Director Benedikt Erlingsson’s Woman at War is a lot of things, probably too many things: ecological fable, ethical inquiry, action adventure, and more. But the film balances its various modes so carefully and efficiently that it achieves a graceful unity, if a strange one at that. It’s only appropriate, then, that Woman at War’s major theme, which emerges slowly throughout its running time, is synthesis itself.
To this end, the film centers around a personality split in two. Halla (Halldóra Geirharðsdóttir) is a middle-aged woman whose bourgeois exterior masks a secret: She’s the notorious ecoterrorist known as the Mountain Woman, who roams the countryside outside Reykjavik downing power lines with her bow and arrow. Her identical twin, Ása (also Geirharðsdóttir), is an aspiring sage, who wishes to perfect herself through meditation. Both see the world as out of joint; Halla wants to fix it, while Ása wants to fix herself. Right away, the film wants us to question whether these are goals that can be achieved in isolation from each other.
That’s a big enough question for any film, but there’s more to chew on here: Halla, who years ago put in an application to adopt a child, is notified that she’s been chosen to care for a Ukrainian girl, orphaned by war, and must decide in the next few days whether she will accept the child. Motherhood, though, isn’t compatible with an intensive campaign of industrial sabotage. Moreover, Ása, who had signed on as a kind of backup parent, is about to go on a retreat that will see her cut off from the world for two years. Thus, the sisters’ larger goals, their good writ large, must now be balanced against this chance to do good in the specific.

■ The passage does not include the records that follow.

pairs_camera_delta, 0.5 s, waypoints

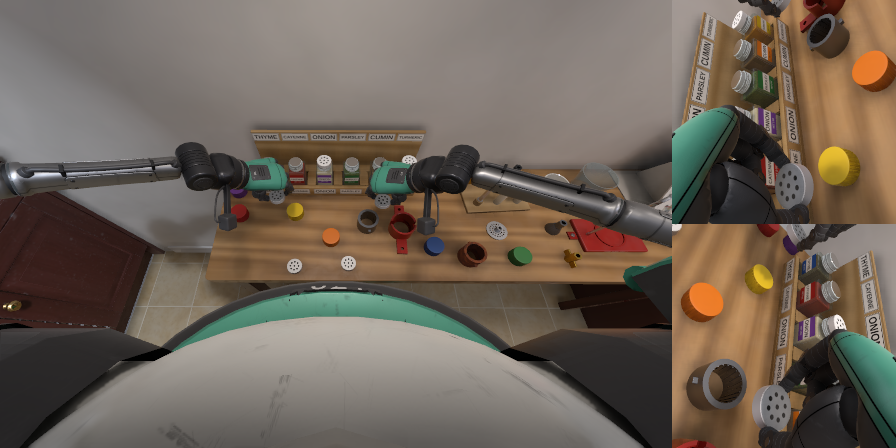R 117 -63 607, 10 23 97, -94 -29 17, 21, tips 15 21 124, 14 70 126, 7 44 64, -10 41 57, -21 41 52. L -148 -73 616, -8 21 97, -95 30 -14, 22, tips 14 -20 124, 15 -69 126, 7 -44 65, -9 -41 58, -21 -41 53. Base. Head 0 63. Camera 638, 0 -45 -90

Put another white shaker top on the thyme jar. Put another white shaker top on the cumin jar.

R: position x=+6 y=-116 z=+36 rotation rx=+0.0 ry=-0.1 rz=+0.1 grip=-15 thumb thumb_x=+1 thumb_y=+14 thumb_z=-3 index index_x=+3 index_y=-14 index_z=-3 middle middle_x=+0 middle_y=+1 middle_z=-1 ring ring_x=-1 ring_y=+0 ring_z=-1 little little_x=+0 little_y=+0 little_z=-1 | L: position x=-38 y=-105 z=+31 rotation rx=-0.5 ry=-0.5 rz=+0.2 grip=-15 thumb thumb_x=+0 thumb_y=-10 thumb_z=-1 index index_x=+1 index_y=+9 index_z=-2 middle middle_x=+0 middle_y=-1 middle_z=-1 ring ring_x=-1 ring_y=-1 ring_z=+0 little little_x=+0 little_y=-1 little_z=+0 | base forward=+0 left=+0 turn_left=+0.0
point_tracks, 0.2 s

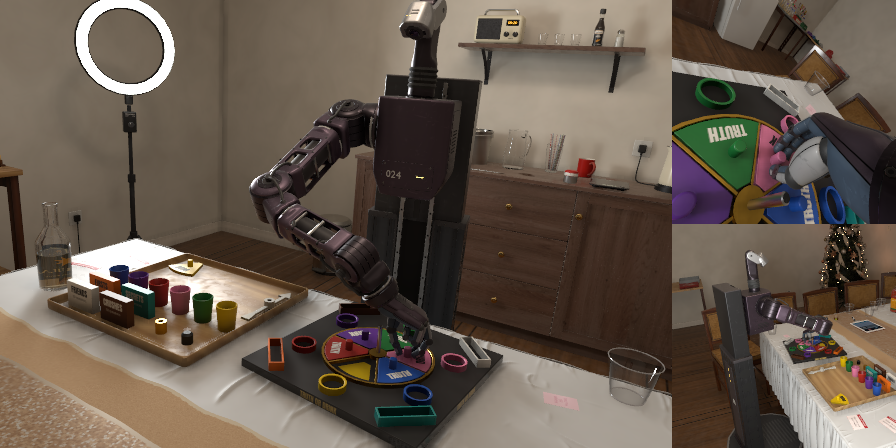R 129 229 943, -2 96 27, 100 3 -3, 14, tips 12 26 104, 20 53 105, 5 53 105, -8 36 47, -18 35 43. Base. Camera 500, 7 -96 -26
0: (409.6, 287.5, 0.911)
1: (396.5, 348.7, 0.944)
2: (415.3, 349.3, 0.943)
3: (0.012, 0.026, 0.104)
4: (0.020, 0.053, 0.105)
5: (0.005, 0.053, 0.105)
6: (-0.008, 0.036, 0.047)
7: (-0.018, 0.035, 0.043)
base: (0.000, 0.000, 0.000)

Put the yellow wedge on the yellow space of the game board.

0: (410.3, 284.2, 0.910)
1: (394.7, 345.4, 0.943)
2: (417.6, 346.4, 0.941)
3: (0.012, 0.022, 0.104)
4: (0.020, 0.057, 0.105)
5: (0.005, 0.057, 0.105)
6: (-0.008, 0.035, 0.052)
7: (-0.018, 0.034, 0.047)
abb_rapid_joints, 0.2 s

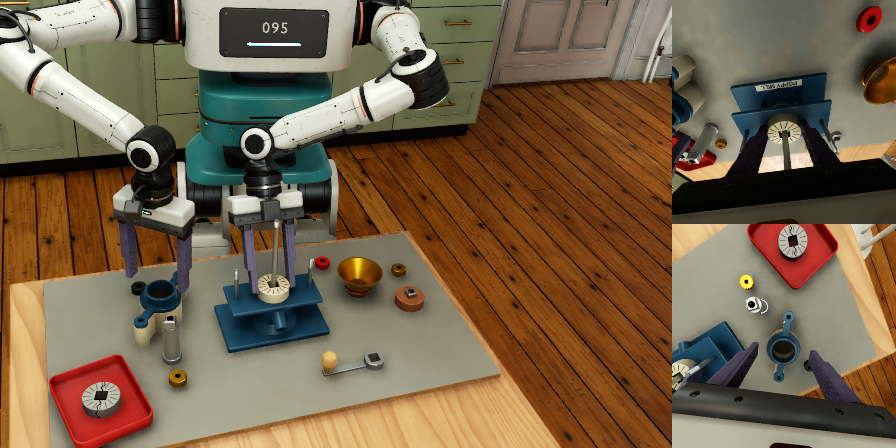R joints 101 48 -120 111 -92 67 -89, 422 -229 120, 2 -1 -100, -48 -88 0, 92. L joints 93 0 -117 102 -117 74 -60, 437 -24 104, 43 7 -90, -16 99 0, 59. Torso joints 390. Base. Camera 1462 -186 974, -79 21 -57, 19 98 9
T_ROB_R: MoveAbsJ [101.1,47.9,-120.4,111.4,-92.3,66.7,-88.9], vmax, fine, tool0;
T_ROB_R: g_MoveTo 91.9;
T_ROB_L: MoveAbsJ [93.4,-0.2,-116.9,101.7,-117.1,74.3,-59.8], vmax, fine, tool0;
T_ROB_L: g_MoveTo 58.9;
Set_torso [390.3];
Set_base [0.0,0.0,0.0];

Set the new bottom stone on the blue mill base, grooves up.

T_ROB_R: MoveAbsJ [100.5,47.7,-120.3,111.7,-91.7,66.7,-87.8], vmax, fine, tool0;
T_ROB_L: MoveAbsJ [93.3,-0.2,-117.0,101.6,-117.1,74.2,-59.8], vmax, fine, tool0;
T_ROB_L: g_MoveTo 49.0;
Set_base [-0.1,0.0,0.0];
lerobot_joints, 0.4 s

This piling on of moral complexity could have been daunting for the viewer, but Woman at War wryly and dreamily approaches the grandiose issues at its center. Halla is the film’s focal point, and at times the action feels so tightly tied to her concerns that it could be playing out inside her head—a dream in the literal sense. Her passion for nature is mirrored in the plotting. At one point, pursued by a helicopter after an act of sabotage, she happens upon the corpse of a sheep and hides inside it; at another, suffering from hypothermia, she’s cured by being laid in a hot spring. She wants to be one with the land, and Woman at War allows that urge to be fulfilled, both literally and with a tinge of the fantastic. In the same vein, Ása could even be read as a sort of figment—a la Tyler Durden in David Fincher’s Fight Club—embodying a moral stance that Halla finds attractive but is unable to accept.
Even Woman at War’s overall surfeit of ethical concerns could be seen as a reflection of Halla’s rebellion against convention and her desire to come to her own proper moral accounting. Still, the audience is never explicitly asked to question the film’s underlying reality; it’s just that this reality is woven through with Halla’s worries and fantasies, and perhaps even her own sense of self-importance (which Erlingsson is also careful to occasionally interrogate).
This is clearest in the case of the soundtrack. All of the film’s music is diegetic, performed by musicians whom only Halla can see and hear. At first, she’s accompanied by an Icelandic trio (drums, tuba, harmonium), to whom she occasionally issues cues. Later, when she begins to mull over the possibility of adoption, these are joined by a trio of Ukrainian folk singers. The score, then, serves to emphasize the quasi-magical interaction between Halla and the world of the film, that the world is responsive to her inner life, and that she, in turn, is unusually at home in and perceptive of the world. Having finally decided to go through with the adoption of the Ukrainian girl, Halla goes to catch a flight to Ukraine, and arriving at the airport, she sees the Icelandic trio’s drummer sitting by himself in the parking lot. She pauses, realizing the implication. What kind of scene requires only percussion? She’s been warned by the score before the score even plays. She won’t be getting on that plane.
In the end, some of the possibilities of synthesis that Woman at War examines are achieved. Halla and Ása find a way of jointly honoring both of their moral perspectives, albeit through sacrifice—and the Icelandic and Ukrainian trios sing a duet. But synthesis here isn’t a conclusion, nor a panacea. Iceland, portrayed as menaced by globalized capitalism, is in danger of being synthesized out of existence. This is a film too reserved and in subtle ways too self-questioning to offer answers, and it ends in ecological fashion, quiet and serene, avoiding the wasted narrative energy of resolution or catharsis.